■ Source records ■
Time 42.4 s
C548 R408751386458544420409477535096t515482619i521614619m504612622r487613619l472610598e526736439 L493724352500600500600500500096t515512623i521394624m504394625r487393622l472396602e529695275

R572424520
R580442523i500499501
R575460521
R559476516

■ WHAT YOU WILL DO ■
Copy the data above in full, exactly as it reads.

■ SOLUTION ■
Time 42.4 s
C548 R408751386458544420409477535096t515482619i521614619m504612622r487613619l472610598e526736439 L493724352500600500600500500096t515512623i521394624m504394625r487393622l472396602e529695275

R572424520
R580442523i500499501
R575460521
R559476516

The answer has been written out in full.